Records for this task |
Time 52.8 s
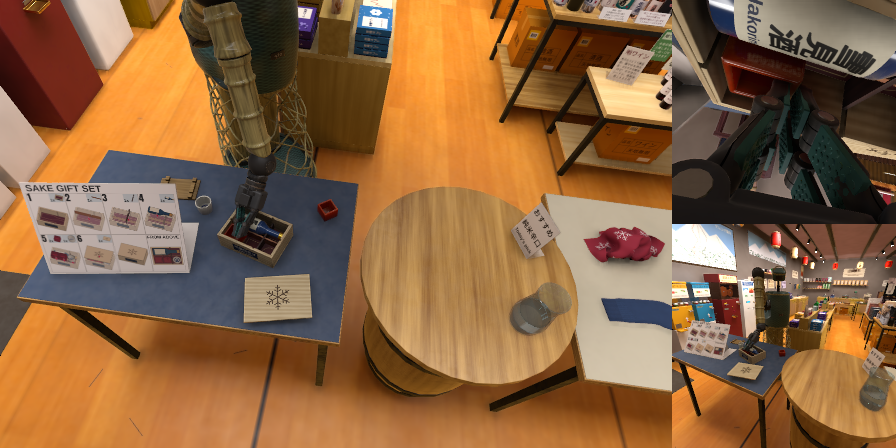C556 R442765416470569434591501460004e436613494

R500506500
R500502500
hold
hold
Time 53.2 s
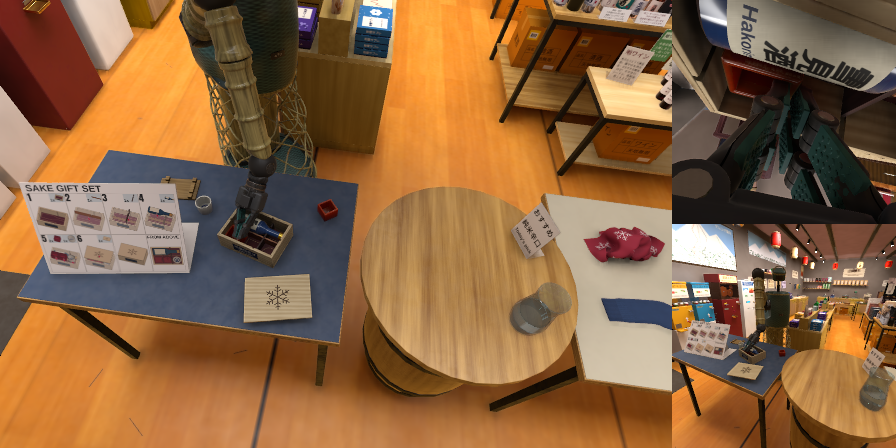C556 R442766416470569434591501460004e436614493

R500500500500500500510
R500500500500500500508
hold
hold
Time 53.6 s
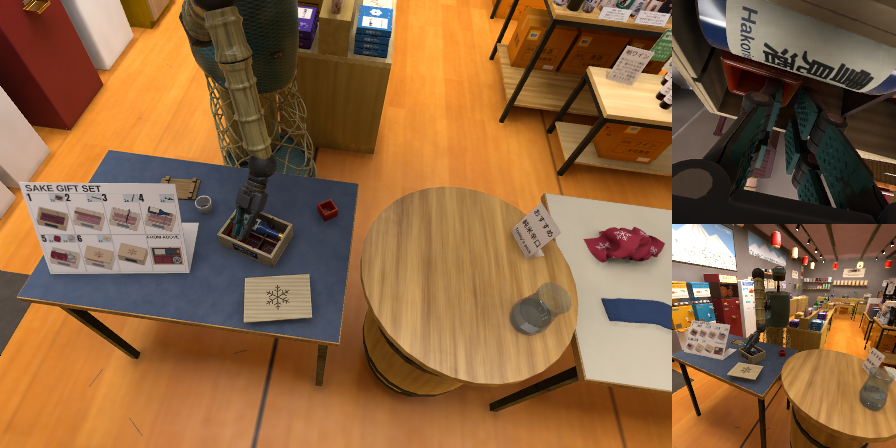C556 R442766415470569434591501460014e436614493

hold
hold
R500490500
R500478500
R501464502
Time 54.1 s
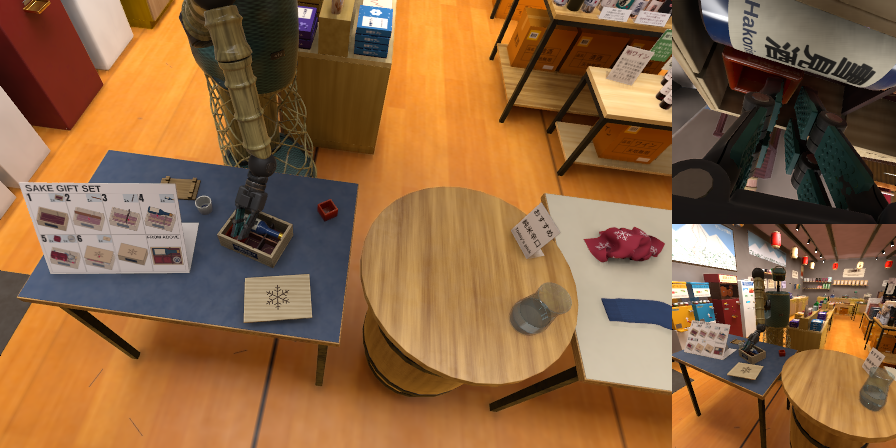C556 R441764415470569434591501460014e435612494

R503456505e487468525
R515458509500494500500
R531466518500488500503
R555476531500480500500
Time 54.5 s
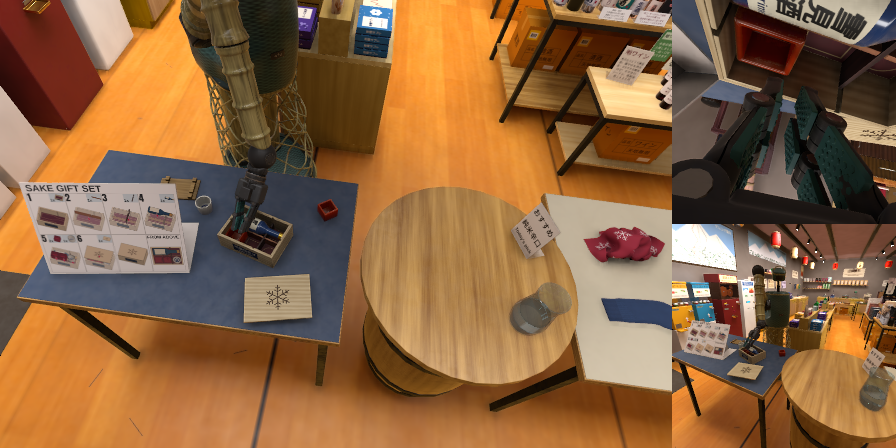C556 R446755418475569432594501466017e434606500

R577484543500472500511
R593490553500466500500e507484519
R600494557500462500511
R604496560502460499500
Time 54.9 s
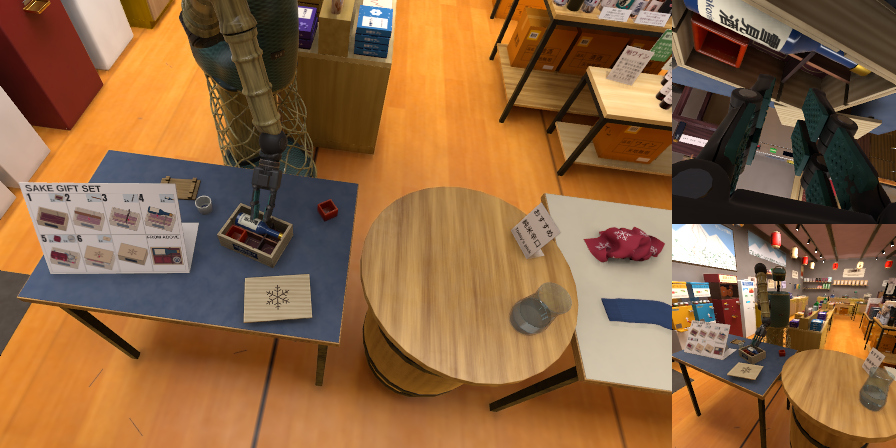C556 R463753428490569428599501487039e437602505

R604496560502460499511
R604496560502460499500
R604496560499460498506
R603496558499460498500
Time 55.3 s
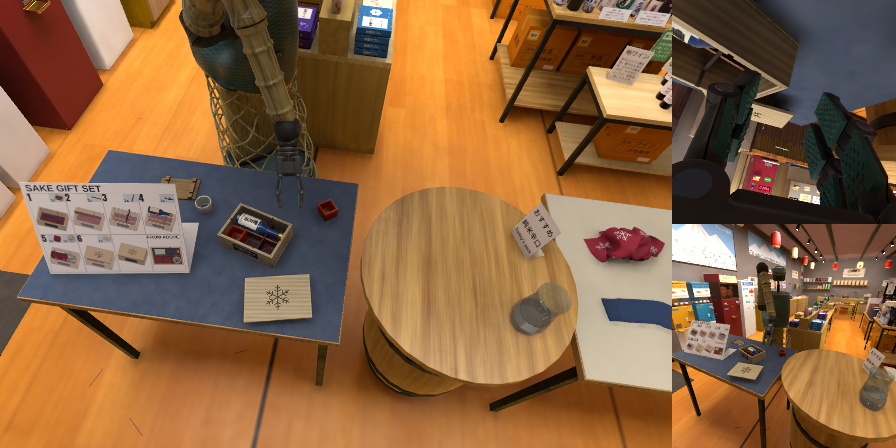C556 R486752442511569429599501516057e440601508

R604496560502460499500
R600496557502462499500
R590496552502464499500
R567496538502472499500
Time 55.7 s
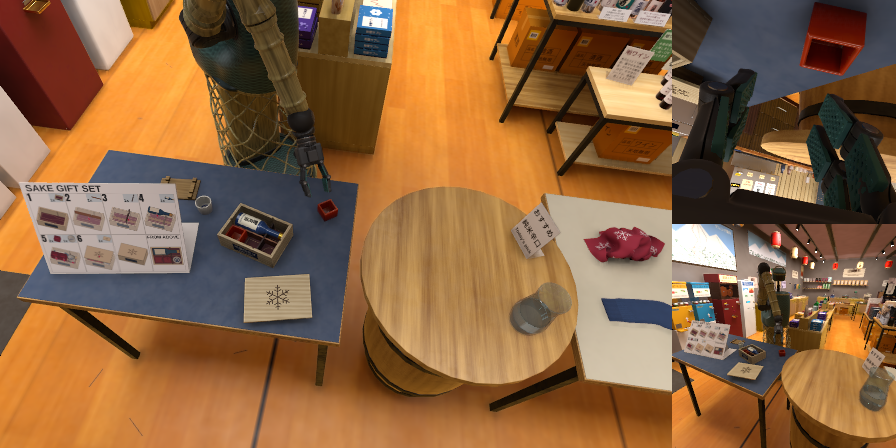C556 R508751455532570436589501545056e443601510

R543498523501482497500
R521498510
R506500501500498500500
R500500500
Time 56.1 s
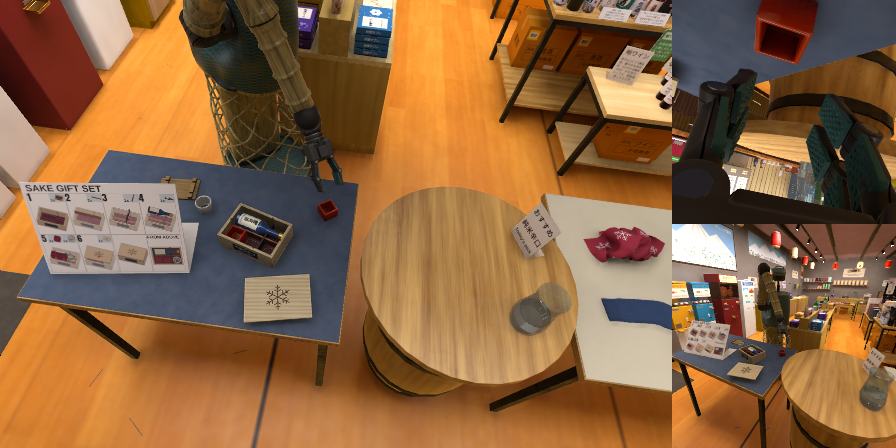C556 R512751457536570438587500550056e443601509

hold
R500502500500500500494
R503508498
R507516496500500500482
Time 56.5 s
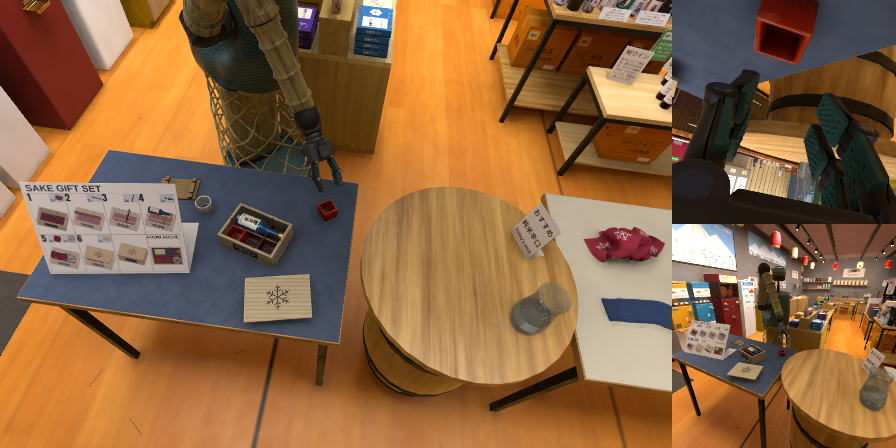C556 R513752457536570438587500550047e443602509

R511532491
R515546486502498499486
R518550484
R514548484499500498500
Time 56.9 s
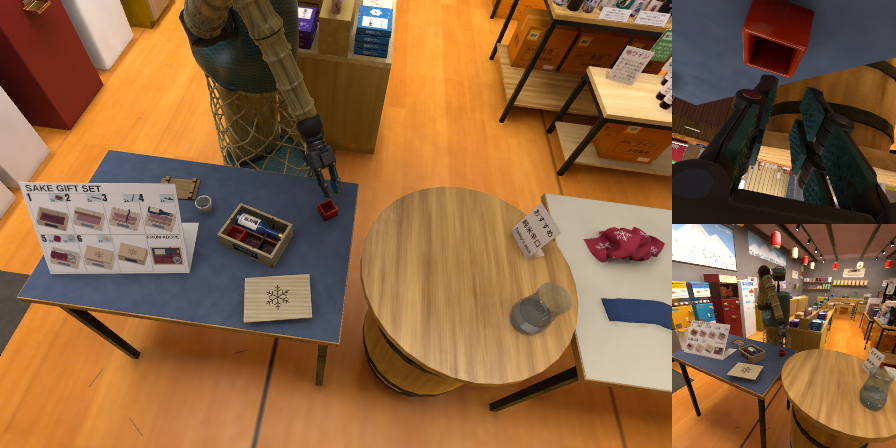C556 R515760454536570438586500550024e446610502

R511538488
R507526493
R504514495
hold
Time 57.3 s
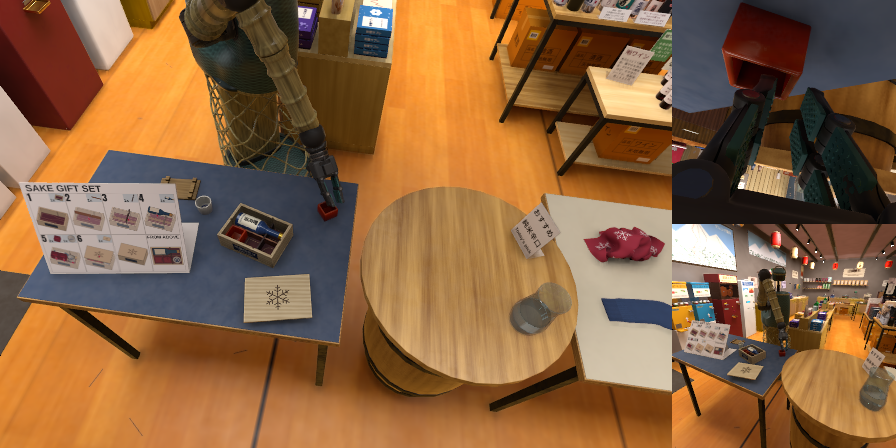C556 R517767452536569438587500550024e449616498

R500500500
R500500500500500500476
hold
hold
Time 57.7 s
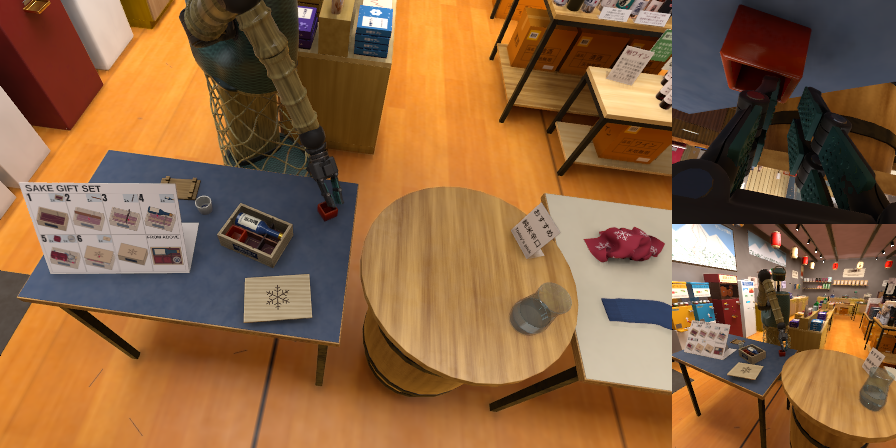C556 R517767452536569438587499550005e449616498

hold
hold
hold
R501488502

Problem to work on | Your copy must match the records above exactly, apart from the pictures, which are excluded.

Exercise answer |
Time 52.8 s
C556 R442765416470569434591501460004e436613494

R500506500
R500502500
hold
hold
Time 53.2 s
C556 R442766416470569434591501460004e436614493

R500500500500500500510
R500500500500500500508
hold
hold
Time 53.6 s
C556 R442766415470569434591501460014e436614493

hold
hold
R500490500
R500478500
R501464502
Time 54.1 s
C556 R441764415470569434591501460014e435612494

R503456505e487468525
R515458509500494500500
R531466518500488500503
R555476531500480500500
Time 54.5 s
C556 R446755418475569432594501466017e434606500

R577484543500472500511
R593490553500466500500e507484519
R600494557500462500511
R604496560502460499500
Time 54.9 s
C556 R463753428490569428599501487039e437602505

R604496560502460499511
R604496560502460499500
R604496560499460498506
R603496558499460498500
Time 55.3 s
C556 R486752442511569429599501516057e440601508

R604496560502460499500
R600496557502462499500
R590496552502464499500
R567496538502472499500
Time 55.7 s
C556 R508751455532570436589501545056e443601510

R543498523501482497500
R521498510
R506500501500498500500
R500500500
Time 56.1 s
C556 R512751457536570438587500550056e443601509

hold
R500502500500500500494
R503508498
R507516496500500500482
Time 56.5 s
C556 R513752457536570438587500550047e443602509

R511532491
R515546486502498499486
R518550484
R514548484499500498500
Time 56.9 s
C556 R515760454536570438586500550024e446610502

R511538488
R507526493
R504514495
hold
Time 57.3 s
C556 R517767452536569438587500550024e449616498

R500500500
R500500500500500500476
hold
hold
Time 57.7 s
C556 R517767452536569438587499550005e449616498

hold
hold
hold
R501488502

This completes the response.